Recently, a research team directed by Dr. Wei Chi and Dr. Youjin Hu from Zhongshan Ophthalmic Center discovered a pathogenic subpopulation of monocyte that was activated in VKH and ISG15 can serve as a biomarker for the diagnosis of VKH syndrome. The research paper entitled "Genetic landscape and autoimmunity of monocyte in developing Vogt-Koyanagi-Harada disease" was published online on September 28, 2020, as a research article in PNAS.

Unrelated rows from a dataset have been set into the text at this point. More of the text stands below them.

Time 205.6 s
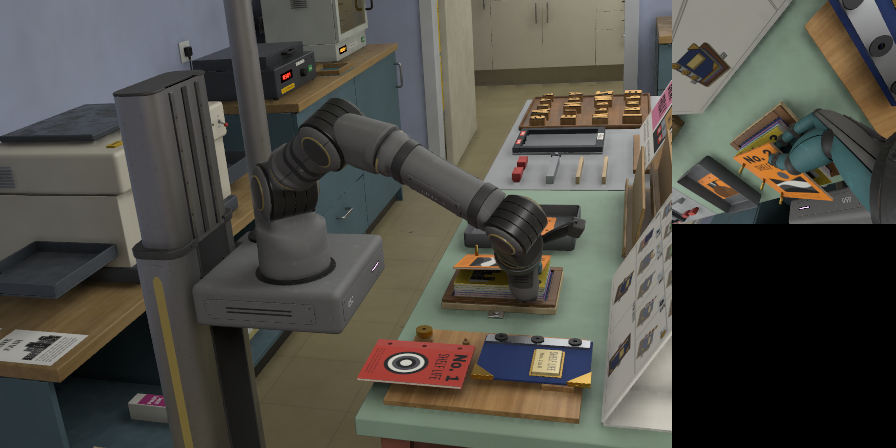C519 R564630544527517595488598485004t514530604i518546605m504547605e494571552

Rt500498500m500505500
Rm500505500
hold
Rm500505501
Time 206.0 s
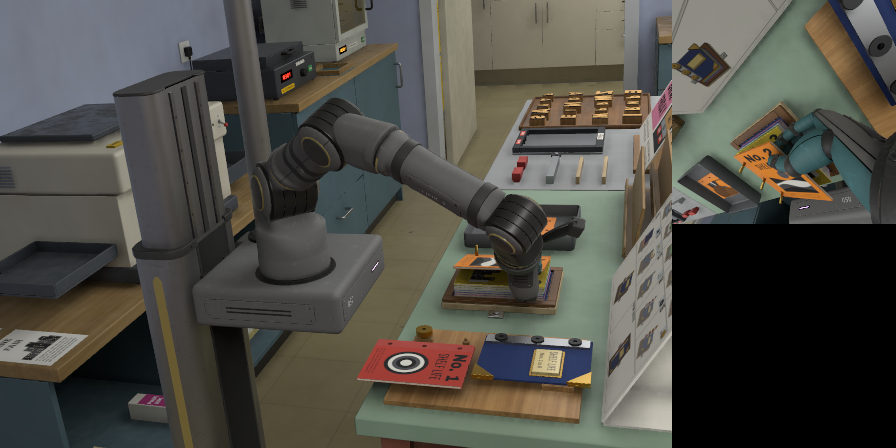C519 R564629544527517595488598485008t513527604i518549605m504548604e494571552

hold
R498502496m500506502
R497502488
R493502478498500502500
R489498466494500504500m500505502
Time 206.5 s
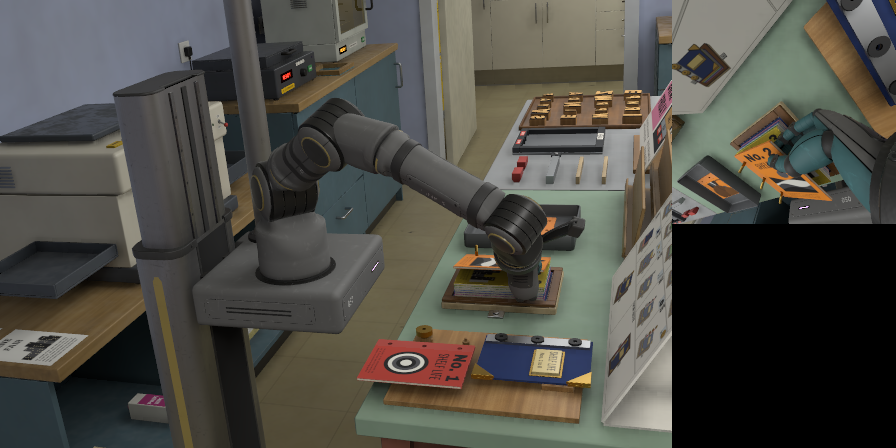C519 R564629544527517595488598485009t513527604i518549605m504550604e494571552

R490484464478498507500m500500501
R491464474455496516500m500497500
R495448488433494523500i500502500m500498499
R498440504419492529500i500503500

The study identified six populations with two previously unreported subsets according to similarities and differences in transcriptome profiles: 1) The S100A12 monocytes represented the commonalities among CD14high monocytes and expressed hallmark proinflammatory. 2) HLA monocytes expressed the MHC Class II molecules LGALS2 and CPVL. 3) CD16 monocytes were a nonclassical population. 4) Proinflammatory monocytes presented a unique combination of genes, including chemokine ligands, interleukins, and nod-like receptors associated with virus infection, the inflammatory process, and pyroptotic cell death mediators. 5) Megakaryocyte-like monocytes expressed genes similar to megakaryocyte progenitors (including PPBP and PF4). 6) NK cell-like monocytes expressed a cytotoxic gene signature and shared other differentially expressed genes with NK cells.


 
Fig. 1. Clustering analysis of blood monocytes and cell population identification.



Fig. 2. Single-cell profiling of human circulating monocytes.

Among the subpopulations, proinflammatory monocytes demonstrated the greatest gene expression changes in the acute stage of VKH disease, suggesting that phenotypic alterations of this subpopulation may be related to VKH disease development.


 
Fig. 3. Mapping monocyte atlas of VKH patients compared with the healthy controls.

Although clinical measures can monitor disease activity and treatment response, such as fluorescein fundus angiography (FFA) and optical coherence tomography (OCT), these assessments yield little information on pathogenic processes, immune status, or the mechanisms underlying treatment responses. To identify a blood-based index of VKH disease, they examined IFN-stimulated gene 15 (ISG15), which specifically highly expressed in the proinflammatory monocytes, and found that ISG15 expression was up-regulated predominantly in the monocyte from VKH patients and the level of ISG15 in VKH patients was normal after 3 mouths treatment, suggested production of ISG15 might monitor disease activity and therapeutic response.

 
Fig 4. The production of ISG15 in VKH patients was reduced after immunosuppressive therapy.

Dr. Youjin Hu, Ph.D. student Yixin Hu and M.S. student Yuhua Xiao are the first authors. Dr. Wei Chi is the corresponding author. This work was supported by the National Key R&D Program of China, the National Natural Science Foundation of China, and grants from the Science and Technology Program of Guangzhou.